Question 7: The angle of elevation of the top of a building from the foot of the tower is 30° and the angle of elevation of the top of the tower from the foot of the building is 60°. If the tower is 50 m high, find the height of the building.

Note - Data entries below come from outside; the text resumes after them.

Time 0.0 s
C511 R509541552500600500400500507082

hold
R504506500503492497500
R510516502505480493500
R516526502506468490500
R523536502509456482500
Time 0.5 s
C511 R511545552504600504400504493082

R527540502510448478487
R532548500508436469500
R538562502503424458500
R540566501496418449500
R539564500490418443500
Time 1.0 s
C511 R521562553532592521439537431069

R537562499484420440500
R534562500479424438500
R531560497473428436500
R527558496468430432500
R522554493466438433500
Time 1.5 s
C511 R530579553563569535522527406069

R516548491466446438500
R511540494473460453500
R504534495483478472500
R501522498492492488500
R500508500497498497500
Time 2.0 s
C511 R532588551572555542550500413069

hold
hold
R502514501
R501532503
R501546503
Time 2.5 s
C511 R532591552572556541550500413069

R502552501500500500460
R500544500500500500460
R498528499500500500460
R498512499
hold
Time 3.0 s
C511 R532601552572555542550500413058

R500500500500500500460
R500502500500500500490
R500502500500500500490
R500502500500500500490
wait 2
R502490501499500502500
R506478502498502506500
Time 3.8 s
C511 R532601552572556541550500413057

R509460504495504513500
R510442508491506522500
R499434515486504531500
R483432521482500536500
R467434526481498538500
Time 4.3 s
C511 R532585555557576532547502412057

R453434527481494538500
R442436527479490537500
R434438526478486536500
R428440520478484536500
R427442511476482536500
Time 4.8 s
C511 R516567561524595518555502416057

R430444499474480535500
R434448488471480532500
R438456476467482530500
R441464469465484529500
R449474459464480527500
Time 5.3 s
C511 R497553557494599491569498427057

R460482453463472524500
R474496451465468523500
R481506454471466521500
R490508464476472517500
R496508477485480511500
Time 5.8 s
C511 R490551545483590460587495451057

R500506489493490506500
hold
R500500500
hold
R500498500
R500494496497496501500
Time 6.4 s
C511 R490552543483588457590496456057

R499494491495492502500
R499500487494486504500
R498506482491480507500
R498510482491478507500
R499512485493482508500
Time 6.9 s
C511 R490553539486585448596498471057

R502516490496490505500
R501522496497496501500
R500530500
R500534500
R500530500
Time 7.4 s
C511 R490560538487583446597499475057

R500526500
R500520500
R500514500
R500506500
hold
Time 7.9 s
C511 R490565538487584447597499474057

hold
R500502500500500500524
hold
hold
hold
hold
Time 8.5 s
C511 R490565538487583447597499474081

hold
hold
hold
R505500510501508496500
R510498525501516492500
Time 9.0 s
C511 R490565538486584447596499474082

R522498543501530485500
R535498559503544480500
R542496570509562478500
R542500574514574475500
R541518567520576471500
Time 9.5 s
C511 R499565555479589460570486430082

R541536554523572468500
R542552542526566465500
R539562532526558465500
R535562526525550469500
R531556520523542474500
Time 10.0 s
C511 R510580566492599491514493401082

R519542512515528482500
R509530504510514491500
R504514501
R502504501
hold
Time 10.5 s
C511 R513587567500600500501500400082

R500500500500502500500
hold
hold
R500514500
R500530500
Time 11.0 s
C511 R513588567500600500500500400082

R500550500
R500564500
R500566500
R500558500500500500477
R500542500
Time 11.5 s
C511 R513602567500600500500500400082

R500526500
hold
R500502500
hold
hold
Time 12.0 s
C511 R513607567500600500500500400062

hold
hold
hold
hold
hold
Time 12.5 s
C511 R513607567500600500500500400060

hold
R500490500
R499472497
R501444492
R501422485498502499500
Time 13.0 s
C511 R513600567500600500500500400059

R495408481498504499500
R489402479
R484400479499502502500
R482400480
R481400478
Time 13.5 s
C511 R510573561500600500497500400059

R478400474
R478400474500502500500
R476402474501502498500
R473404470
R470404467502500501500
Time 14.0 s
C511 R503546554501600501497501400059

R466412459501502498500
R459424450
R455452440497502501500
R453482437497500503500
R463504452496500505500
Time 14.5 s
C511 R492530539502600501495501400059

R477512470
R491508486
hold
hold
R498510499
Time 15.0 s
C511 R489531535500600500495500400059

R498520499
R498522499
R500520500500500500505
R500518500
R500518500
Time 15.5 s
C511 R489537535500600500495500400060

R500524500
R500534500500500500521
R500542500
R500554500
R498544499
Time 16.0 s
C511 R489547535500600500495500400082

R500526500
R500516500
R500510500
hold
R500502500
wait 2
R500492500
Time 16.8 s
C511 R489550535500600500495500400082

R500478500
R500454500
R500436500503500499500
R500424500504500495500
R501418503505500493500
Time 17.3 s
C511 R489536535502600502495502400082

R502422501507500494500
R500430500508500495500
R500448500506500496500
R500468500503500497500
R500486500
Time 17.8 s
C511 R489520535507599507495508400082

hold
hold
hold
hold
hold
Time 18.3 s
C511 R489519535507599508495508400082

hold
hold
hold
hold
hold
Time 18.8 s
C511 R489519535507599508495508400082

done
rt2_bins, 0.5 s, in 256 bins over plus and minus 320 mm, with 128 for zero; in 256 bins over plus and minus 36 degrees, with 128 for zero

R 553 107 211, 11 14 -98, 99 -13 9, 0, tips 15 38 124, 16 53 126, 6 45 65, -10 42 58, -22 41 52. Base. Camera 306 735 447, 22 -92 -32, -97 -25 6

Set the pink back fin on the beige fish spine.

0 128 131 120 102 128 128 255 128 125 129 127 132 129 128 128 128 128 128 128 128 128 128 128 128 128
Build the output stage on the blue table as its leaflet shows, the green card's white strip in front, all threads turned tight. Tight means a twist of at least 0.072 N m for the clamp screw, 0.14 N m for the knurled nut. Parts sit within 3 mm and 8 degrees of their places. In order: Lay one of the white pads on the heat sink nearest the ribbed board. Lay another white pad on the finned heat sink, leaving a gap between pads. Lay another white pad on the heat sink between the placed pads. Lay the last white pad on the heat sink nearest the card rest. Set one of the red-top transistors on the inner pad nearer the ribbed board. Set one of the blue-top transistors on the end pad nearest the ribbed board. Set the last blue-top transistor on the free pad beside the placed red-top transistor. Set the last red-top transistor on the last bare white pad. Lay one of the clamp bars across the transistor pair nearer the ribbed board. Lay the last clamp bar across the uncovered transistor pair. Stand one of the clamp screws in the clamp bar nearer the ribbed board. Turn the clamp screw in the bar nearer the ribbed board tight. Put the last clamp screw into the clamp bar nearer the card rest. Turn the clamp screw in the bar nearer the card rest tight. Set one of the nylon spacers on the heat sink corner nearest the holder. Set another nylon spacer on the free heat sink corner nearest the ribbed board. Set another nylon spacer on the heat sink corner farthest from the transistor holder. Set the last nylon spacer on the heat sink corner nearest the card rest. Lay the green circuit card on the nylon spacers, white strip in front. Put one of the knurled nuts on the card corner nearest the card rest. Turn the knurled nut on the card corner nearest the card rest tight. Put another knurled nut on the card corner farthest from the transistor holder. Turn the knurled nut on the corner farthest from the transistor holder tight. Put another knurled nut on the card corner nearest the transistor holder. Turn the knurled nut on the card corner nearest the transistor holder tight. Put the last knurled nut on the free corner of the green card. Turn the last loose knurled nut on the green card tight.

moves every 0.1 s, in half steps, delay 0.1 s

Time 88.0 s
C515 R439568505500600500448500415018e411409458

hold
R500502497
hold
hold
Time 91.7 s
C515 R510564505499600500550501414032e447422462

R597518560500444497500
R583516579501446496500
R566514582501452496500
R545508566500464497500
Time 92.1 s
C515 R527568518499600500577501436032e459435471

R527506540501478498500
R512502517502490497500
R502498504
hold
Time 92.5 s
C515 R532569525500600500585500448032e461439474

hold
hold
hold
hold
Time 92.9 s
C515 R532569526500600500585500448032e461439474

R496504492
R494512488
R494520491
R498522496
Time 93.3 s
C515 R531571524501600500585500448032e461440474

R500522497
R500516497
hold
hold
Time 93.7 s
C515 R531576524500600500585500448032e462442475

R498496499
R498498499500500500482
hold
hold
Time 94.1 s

Solution: Step 1: Tower height $CD=50$. Building height $AB=h$. Distance $BD$. Step 2: In $\Delta CDB$, $\tan 60^\circ = 50/BD \Rightarrow BD = 50/\sqrt{3}$. Step 3: In $\Delta ABD$, $\tan 30^\circ = h/BD \Rightarrow h = BD/\sqrt{3}$. Step 4: $h = (50/\sqrt{3}) / \sqrt{3} = 50/3 = 16 \frac{2}{3}$ m.
Question 8: Two poles of equal heights are standing opposite each other on either side of the road, which is 80 m wide. From a point between them on the road, the angles of elevation of the top of the poles are 60° and 30°, respectively. Find the height of the poles and the distances of the point from the poles.
Solution: Step 1: Let height be $h$. Distances be $x$ and $80-x$. Step 2: $\tan 60^\circ = h/x \Rightarrow h = x\sqrt{3}$. Step 3: $\tan 30^\circ = h/(80-x) \Rightarrow 1/\sqrt{3} = x\sqrt{3}/(80-x)$. Step 4: $80-x = 3x \Rightarrow 4x = 80 \Rightarrow x = 20$. Step 5: Distances: 20 m, 60 m. Height: $20\sqrt{3}$ m.
Question 9: A TV tower stands vertically on a bank of a canal. From a point on the other bank directly opposite the tower, the angle of elevation of the top of the tower is 60°. From another point 20 m away from this point on the line joining this point to the foot of the tower, the angle of elevation of the top of the tower is 30°. Find the height of the tower and the width of the canal.
Solution: Step 1: Let height be $h$ and width be $x$. Step 2: $\tan 60^\circ = h/x \Rightarrow h = x\sqrt{3}$. Step 3: $\tan 30^\circ = h/(x+20) \Rightarrow 1/\sqrt{3} = x\sqrt{3}/(x+20)$. Step 4: $x+20 = 3x \Rightarrow 2x = 20 \Rightarrow x = 10$. Answer: Width = 10 m, Height = $10\sqrt{3}$ m.
Question 10: From the top of a 7 m high building, the angle of elevation of the top of a cable tower is 60° and the angle of depression of its foot is 45°. Determine the height of the tower.
Solution: Step 1: Building $AB=7$. Tower $CD$. Draw horizontal $AE$. Step 2: Angle of depression 45° $\Rightarrow \angle ADE = 45^\circ$. In $\Delta ADE$, $\tan 45^\circ = 7/AE \Rightarrow AE=7$. Step 3: In $\Delta AEC$, $\tan 60^\circ = CE/AE \Rightarrow CE = 7\sqrt{3}$. Step 4: Total height $= CE + ED = 7\sqrt{3} + 7 = 7(\sqrt{3}+1)$ m.